# Trace Viewer

slime can attach lightweight execution traces to each rollout sample. These traces capture span-style events such as generation and reward-model calls, and they can be inspected later from a saved rollout debug dump.

![trace timeline viewer](../../_static/image/trace.png)

## Save rollout trace data

To inspect traces later, save rollout debug data during a run:

```bash
python train.py \
    ... \
    --save-debug-rollout-data /path/to/debug/rollout_{rollout_id}.pt
```

Each saved `.pt` file contains the rollout samples together with their `trace` payloads. You can also replay the same dump later with `--load-debug-rollout-data`.

## Open the timeline viewer

Use the trace viewer script on a saved rollout dump:

```bash
python tools/trace_timeline_viewer.py /path/to/debug/rollout_0.pt
```

The script generates:

- `rollout_0.trace_timeline_cache.json`
- `rollout_0.trace_timeline_viewer.html`

By default it also starts a local static server so you can open the generated HTML immediately.

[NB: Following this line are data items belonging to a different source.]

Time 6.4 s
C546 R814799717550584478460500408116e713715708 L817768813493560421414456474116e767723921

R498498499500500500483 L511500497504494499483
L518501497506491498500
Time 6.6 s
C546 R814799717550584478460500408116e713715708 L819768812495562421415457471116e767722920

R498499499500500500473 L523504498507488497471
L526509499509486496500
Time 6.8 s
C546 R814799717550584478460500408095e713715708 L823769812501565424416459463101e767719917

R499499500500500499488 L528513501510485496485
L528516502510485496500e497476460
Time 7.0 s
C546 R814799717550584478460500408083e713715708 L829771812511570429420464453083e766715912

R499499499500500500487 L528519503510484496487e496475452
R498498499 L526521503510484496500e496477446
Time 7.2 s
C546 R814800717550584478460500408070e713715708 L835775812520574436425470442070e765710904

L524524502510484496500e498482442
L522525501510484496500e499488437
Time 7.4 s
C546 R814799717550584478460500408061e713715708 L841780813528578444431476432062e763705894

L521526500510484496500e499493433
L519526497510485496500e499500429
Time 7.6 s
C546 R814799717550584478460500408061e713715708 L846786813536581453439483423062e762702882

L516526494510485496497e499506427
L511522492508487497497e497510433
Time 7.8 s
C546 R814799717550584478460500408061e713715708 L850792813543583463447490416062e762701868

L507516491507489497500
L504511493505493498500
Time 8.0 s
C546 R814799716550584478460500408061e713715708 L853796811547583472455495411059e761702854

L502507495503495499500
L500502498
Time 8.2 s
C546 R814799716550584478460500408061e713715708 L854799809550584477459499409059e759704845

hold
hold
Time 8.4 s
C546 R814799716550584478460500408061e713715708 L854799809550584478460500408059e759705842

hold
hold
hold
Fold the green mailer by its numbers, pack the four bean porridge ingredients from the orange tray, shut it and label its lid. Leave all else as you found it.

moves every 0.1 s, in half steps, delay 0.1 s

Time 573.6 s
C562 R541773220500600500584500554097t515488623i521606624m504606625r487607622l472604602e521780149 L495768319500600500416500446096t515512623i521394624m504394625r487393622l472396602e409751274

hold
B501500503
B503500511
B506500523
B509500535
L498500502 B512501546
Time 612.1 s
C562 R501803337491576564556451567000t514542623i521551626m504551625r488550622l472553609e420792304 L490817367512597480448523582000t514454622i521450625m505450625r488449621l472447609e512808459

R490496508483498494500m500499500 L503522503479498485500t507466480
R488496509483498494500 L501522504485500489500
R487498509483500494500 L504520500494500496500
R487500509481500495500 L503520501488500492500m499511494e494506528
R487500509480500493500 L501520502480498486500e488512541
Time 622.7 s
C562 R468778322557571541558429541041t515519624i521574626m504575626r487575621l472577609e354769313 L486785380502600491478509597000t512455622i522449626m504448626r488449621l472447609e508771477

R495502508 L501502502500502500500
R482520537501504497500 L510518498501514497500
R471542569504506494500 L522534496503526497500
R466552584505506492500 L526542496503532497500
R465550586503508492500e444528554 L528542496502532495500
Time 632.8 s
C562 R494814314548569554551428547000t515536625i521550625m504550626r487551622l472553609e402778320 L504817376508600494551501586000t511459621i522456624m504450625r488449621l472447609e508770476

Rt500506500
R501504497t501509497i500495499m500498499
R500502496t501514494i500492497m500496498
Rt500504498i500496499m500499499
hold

If you only want the files, use `--no-serve`.

## How to read the viewer

- Each row corresponds to one sample.
- Bars represent spans, while point markers represent instant events.
- Span attributes recorded at the start or end of `trace_span(...)` are shown in the details panel.
- When SGLang returns PD disaggregation timings, the viewer adds synthetic `[P]` and `[D]` lanes to break out prefill/decode work.
- When PD is not enabled, those virtual lanes are omitted automatically and the base trace still renders normally.

## Instrument custom code

For custom rollout or reward code, reuse helpers from `slime.utils.trace_utils`:

- `trace_span(target, name, attrs=...)`: record a duration span.
- `trace_event(target, name, attrs=...)`: record an instant event.
- `trace_function(name, ...)`: wrap a whole sync/async function in a span.
- `bind_trace(sample)`: ensure a sample already has a trace carrier before passing it across helpers or tasks.

### `trace_span` vs `trace_function`

Use `trace_span(...)` when you only want to trace part of a function body, or when you need to update end-of-span attrs from inside the block.

Use `trace_function(...)` when the whole function should be represented as one span. Internally it resolves the trace target and then opens a `trace_span(...)` around the function call, so it works for both sync and async functions.

The decorator is what slime uses for the main rollout pipeline. For example, `generate_and_rm(...)` is traced per sample and `generate_and_rm_group(...)` is traced per sample group:

```python
from slime.utils.trace_utils import trace_function


@trace_function("generate_and_rm", target="sample")
async def generate_and_rm(args, sample, sampling_params, evaluation=False):
    ...


@trace_function(
    "generate_and_rm_group",
    target="group",
    attrs_getter=lambda args, group, sampling_params, evaluation=False: {"group_size": len(group)},
)
async def generate_and_rm_group(args, group, sampling_params, evaluation=False):
    ...
```

### Choosing a target

`trace_function(...)` needs a trace target, usually a `Sample`, `TraceHandle`, or a list of them.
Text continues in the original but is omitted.